Step 1: Data Input
- The implementation of binary / multiple classification and survival analysis requires a training set and validation set including matrix files and phenotypic files, totaling 4 files.
- According to the generation way for validation set, there are two ways to upload files: (1) Upload the training set and the validation set separately. (2) Upload a comprehensive dataset and then randomly divide it into a training set and a validation set according to the scale.
Step 2: Method Selection
- Users can choose the machine learning algorithms of interest for analysis.
- Click the "parameter" button to display the optional parameters to adjust. Click the "introduction" button to show a simple description of the algorithm.
Step 3: Model Generation
- After the generation of models, clicking on the navigation bar on the right will display the result window of the corresponding algorithm. The content in the window contains 3 sub-pages: "Importance Score", "SHAP" and "Model Visualization".

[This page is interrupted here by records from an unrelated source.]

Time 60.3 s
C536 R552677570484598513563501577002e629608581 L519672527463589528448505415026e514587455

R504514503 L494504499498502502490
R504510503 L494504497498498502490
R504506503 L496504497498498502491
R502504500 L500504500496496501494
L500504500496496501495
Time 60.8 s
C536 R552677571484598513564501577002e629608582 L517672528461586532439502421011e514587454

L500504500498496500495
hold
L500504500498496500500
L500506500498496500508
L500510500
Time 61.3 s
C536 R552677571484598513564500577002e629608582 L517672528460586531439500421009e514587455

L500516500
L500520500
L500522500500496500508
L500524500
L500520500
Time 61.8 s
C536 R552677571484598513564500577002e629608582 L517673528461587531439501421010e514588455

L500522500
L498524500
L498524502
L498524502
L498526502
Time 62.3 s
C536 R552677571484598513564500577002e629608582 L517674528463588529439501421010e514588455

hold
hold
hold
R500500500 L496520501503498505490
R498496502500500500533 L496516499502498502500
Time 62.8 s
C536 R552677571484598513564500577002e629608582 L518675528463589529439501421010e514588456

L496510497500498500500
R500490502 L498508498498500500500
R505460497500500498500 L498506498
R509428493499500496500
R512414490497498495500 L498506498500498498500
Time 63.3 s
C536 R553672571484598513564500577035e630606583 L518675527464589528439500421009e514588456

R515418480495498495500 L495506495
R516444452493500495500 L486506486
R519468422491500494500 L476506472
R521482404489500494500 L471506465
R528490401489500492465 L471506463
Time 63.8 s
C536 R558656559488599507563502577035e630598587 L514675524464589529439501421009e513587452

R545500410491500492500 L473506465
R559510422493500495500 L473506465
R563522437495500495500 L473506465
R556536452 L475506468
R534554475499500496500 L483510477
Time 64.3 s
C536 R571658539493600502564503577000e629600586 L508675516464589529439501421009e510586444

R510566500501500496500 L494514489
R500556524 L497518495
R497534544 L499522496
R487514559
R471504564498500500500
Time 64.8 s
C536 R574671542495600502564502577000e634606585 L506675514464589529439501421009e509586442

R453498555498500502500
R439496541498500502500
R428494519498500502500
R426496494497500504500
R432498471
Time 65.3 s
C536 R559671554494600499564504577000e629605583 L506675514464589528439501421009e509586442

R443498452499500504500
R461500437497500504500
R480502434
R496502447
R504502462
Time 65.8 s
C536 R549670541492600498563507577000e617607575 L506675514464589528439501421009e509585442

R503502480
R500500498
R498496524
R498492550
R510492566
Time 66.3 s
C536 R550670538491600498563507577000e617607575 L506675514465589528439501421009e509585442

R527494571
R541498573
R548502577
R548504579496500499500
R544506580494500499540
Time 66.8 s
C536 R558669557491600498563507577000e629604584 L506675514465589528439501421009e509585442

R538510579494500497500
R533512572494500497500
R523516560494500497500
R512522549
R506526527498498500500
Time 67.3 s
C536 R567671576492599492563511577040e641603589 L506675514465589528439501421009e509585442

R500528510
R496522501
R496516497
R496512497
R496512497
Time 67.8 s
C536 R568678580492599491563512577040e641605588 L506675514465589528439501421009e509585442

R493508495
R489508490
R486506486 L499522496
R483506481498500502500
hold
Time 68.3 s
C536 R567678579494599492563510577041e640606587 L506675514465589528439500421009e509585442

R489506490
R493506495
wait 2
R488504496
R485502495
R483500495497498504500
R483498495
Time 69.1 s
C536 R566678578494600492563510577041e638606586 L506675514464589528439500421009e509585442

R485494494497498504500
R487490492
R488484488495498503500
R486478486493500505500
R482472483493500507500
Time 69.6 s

- The "Importance Score" subpage shows the importance score of the top features. Users can independently set thresholds to control the number of top features for subsequent steps. And the "SHAP" and "Model Visualization" subpages explain and visualize the model.
Step 4: Feature Browse
- On the "Feature Browse" page, users can browse the intersection and union of top features of models through a Upset graph, and users can select the features of interest to browse their distribution in the dataset.
Step 5: Model Evaluation
- For binary multiple classification, MLome calculates the AUC value by ROC as the main evaluation criteria. For survival analysis, MLome calculates the c-index by fitting cox regression as the main evaluation criteria.
- The evaluation results consist of three parts: (1) Model-level evaluation. (2) Comparison between prediction and actual label. (3) Feature-level evaluation.
- At the model and feature levels, users can specify models or features for visualization.
- The visualization ways of binary classification, multiple classification and survival analysis at this stage are different. Here, only binary classification analysis is presented.
Step 6: Feature Filtration
- On the "Feature Filtration" page, users can filter features by AUC / C-index. Based on the number of filtered models, MLome provides Upset and Venn diagrams to visualize the filtering results.
Step 7: Model Application
- The model application consists of two parts: sample prediction and nomogram drawing.
- For the former, users can upload the matrix file to be predicted, and the page will return the prediction results of the model screened out in the previous step.
- For the latter, users can select from the features filtered out in the previous step and draw a nomogram based on these features.